Sesto Fiorentino, migrante muore nel rogo in un capannone dormitorio

Un uomo è morto nel rogo di un capannone in disuso a Sesto Fiorentino (Firenze) usato come rifugio da un centinaio di somali.

L'uomo era il più grave dei tre feriti nell'incendio scoppiato ieri sera nel capannone che un tempo ospitava l'ex mobilificio Aiazzone. La struttura è occupata dai cittadini extracomunitari da circa due anni.

L'uomo, 44enne (non un trentenen come sembrava in un primo momento), somalo, era stato trovato dai vigili del fuoco all'interno del fabbricato. Le sue condizioni erano state giudicate fin da subito critiche ed era stata a lungo rianimato. Poi la corsa verso l'ospedale, ma inutilmente.

In seguito all'incendio è stato deciso di montare due grandi tende nella vicina piazza Marconi per ospitare le persone rimaste senza un alloggio, circa un' ottantina di extracomunitari, per lo più somali. Il sindaco di Sesto, arrivato anche lui in via Avogadro, ha contattato i comuni limitrofi e il prefetto per trovare una soluzione per l'accoglienza.

Ma gli occupanti non vogliono allontanarsi né essere divisi. A decine gli extracomunitari sono rimasti vicino al fabbricato dove sono scoppiate le fiamme che hanno fatto un morto mentre altre due persone sono finite in ospedale perché intossicate: entrambe non sarebbero gravi.

Lo stabile, che un tempo ospitava il mobilificio Aiazzone, era stato occupato nel dicembre 2014 da una cinquantina di extracomunitari, tutti, secondo quanto spiegato all'epoca dal Movimento di lotta per la casa, profughi richiedenti asilo che erano stati in precedenza ospitati per alcuni mesi in strutture di accoglienza.

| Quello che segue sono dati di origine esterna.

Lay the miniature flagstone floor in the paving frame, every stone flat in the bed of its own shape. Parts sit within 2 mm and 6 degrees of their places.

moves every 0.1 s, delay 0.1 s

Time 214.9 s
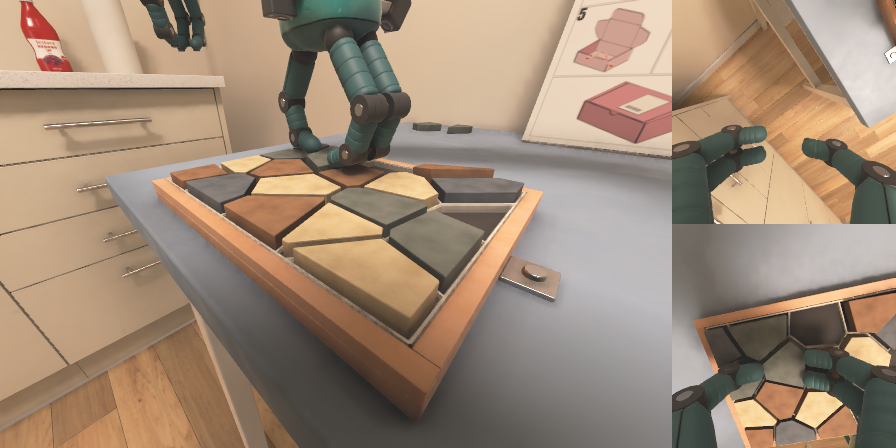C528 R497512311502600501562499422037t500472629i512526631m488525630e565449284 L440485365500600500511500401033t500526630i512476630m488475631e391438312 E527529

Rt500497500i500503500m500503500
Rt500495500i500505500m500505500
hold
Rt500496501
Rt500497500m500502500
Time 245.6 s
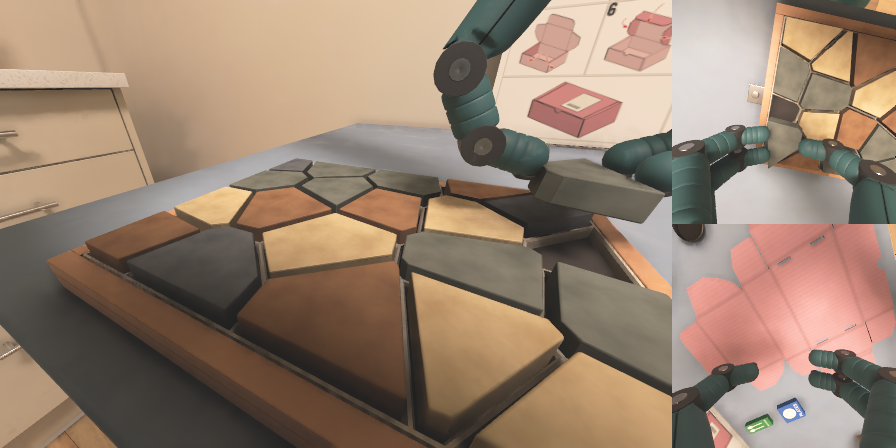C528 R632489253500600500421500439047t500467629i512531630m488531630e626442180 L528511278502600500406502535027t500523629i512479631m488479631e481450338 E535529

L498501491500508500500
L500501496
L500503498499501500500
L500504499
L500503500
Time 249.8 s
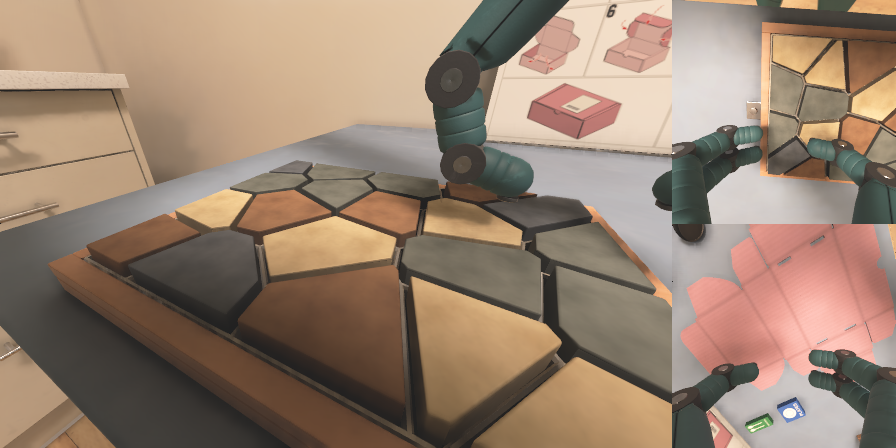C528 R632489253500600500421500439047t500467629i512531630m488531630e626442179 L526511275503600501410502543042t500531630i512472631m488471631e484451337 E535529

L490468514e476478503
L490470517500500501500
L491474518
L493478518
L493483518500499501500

«La situazione qui è ingestibile, abbiamo circa 80 persone e due tende senza riscaldamento che ne possono contenere al massimo 20 ciascuna». Così Serena Leoni, la coordinatrice dell’organizzazione umanitaria Medici per i diritti umani (Medu), che assiste le persone che da quasi due anni avevano trovato riparo nel capannone.
«Le persone hanno chiesto almeno dei bagni chimici che per ora non sono arrivati - dice ancora -, dovrebbe fornirli il Comune di Sesto Fiorentino che sta organizzando anche un pranzo». Stando a quanto affermato dall’esponente dell’ organizzazione umanitaria, «il Comune di Sesto starebbe cercando un contatto con quello di Firenze per arrivare a una soluzione condivisa». «Fa freddo, qui - prosegue - si può stare uno, al massimo due giorni».
In base alle informazioni in possesso di ‘Medici per i diritti umanì, dal maggio del 2015 nel capannone viveva una comunità di persone di nazionalità somala ed etiope, molte delle quali arrivate dopo lo sgombero di uno stabile occupato in via Slataper, a Firenze. «Si tratta di una comunità mobile - afferma Leoni -, dentro al capannone ci stavano dalle 70 alle 150 persone a seconda del periodo dell’anno».
Quanto alle cause del rogo «non conosciamo l’esatta dinamica», afferma ancora Serena Leoni. «Di certo - prosegue - c’è che lo scorso gennaio le forze dell’ordine avevano staccato la corrente», a cui gli occupanti si erano allacciati abusivamente. A seguito dell’episodio, spiega sempre Leoni, «loro si erano ricollegati con un impianto di fortuna». All’ interno, aggiunge «lo stabile era stato diviso con pannelli di compensato per creare stanze singole, quando pioveva i locali si allagavano e c’erano fili scoperti».